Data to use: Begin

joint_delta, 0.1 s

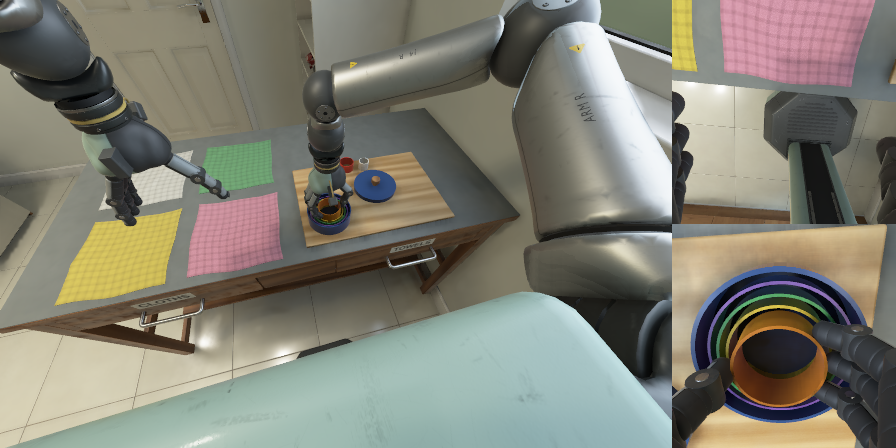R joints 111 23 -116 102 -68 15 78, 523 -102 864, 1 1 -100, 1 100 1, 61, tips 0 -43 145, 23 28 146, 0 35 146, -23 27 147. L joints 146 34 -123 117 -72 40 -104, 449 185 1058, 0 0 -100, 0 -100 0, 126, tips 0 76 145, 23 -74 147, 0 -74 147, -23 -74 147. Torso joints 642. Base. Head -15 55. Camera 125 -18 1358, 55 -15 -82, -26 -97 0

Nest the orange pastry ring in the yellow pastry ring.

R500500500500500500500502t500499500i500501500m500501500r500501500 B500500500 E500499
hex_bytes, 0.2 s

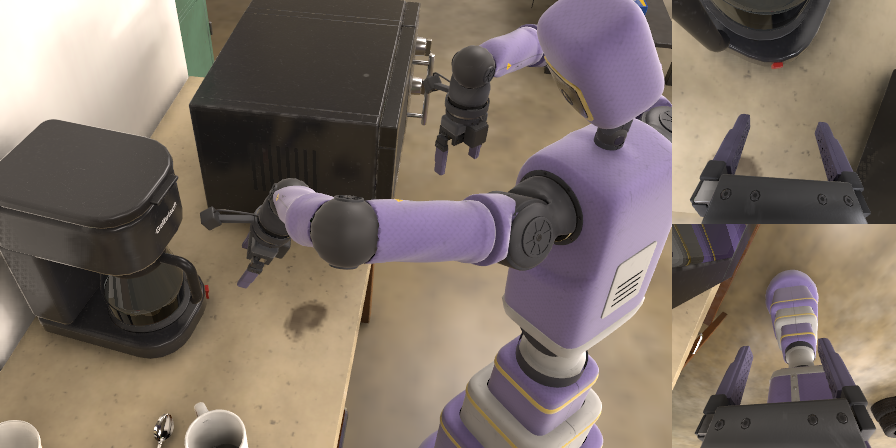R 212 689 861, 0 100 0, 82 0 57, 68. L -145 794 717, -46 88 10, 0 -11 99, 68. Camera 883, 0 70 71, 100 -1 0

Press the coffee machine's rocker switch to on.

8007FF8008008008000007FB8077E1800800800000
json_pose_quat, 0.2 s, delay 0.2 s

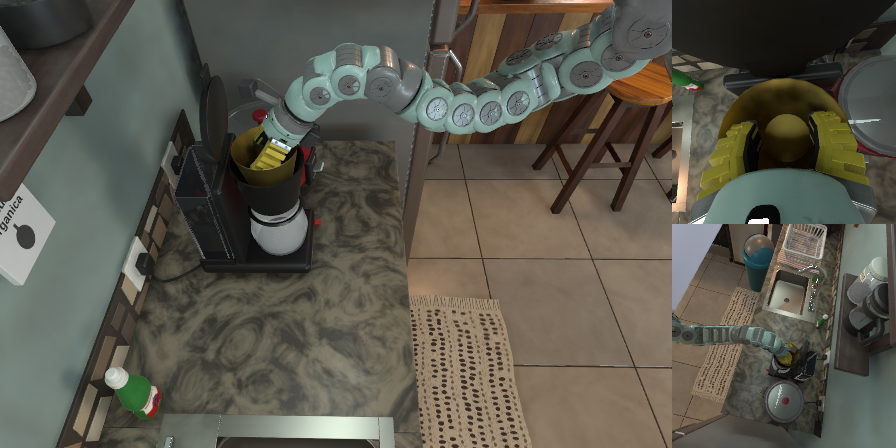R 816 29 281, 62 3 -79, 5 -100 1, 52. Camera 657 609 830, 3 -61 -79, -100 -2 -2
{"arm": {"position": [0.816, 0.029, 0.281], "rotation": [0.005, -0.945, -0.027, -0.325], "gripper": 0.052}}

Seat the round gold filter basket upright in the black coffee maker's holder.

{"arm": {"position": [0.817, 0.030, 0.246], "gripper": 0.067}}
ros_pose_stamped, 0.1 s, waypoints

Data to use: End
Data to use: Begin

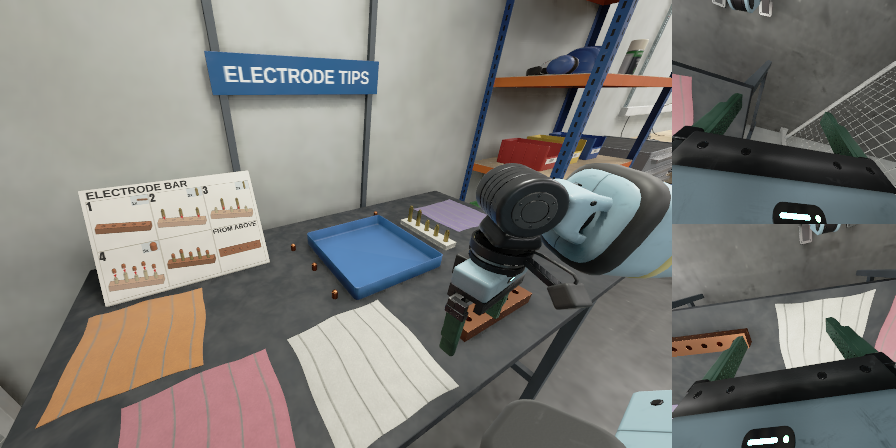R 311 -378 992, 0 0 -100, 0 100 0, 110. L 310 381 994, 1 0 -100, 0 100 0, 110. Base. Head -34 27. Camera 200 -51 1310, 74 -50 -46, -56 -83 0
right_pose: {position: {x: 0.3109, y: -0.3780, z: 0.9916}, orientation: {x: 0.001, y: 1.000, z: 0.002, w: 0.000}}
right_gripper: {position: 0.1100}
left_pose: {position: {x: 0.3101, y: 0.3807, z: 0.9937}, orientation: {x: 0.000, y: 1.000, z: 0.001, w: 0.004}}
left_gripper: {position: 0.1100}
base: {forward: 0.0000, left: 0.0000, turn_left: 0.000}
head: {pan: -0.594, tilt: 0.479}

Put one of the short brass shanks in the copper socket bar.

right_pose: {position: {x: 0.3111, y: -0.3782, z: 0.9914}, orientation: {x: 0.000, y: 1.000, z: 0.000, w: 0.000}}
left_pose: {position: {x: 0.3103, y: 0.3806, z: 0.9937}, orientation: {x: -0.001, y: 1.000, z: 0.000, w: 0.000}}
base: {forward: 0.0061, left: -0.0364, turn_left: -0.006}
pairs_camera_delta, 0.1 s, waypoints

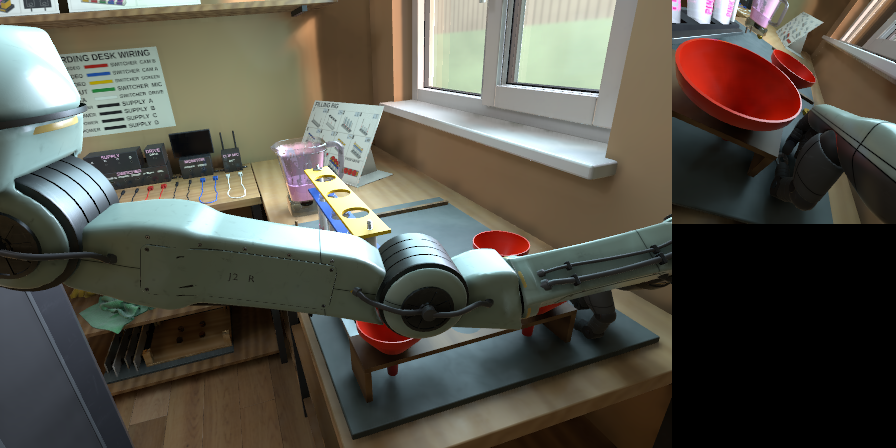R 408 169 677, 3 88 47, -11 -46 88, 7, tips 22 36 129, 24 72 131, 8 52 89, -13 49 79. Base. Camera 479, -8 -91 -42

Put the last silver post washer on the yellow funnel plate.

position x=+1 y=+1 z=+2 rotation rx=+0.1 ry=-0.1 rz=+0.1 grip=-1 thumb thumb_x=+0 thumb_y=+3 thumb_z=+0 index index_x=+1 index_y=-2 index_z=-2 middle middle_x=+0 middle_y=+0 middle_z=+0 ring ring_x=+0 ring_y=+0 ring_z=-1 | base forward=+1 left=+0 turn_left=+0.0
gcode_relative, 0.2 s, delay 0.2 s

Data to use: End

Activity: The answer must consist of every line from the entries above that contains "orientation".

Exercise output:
right_pose: {position: {x: 0.3109, y: -0.3780, z: 0.9916}, orientation: {x: 0.001, y: 1.000, z: 0.002, w: 0.000}}
left_pose: {position: {x: 0.3101, y: 0.3807, z: 0.9937}, orientation: {x: 0.000, y: 1.000, z: 0.001, w: 0.004}}
right_pose: {position: {x: 0.3111, y: -0.3782, z: 0.9914}, orientation: {x: 0.000, y: 1.000, z: 0.000, w: 0.000}}
left_pose: {position: {x: 0.3103, y: 0.3806, z: 0.9937}, orientation: {x: -0.001, y: 1.000, z: 0.000, w: 0.000}}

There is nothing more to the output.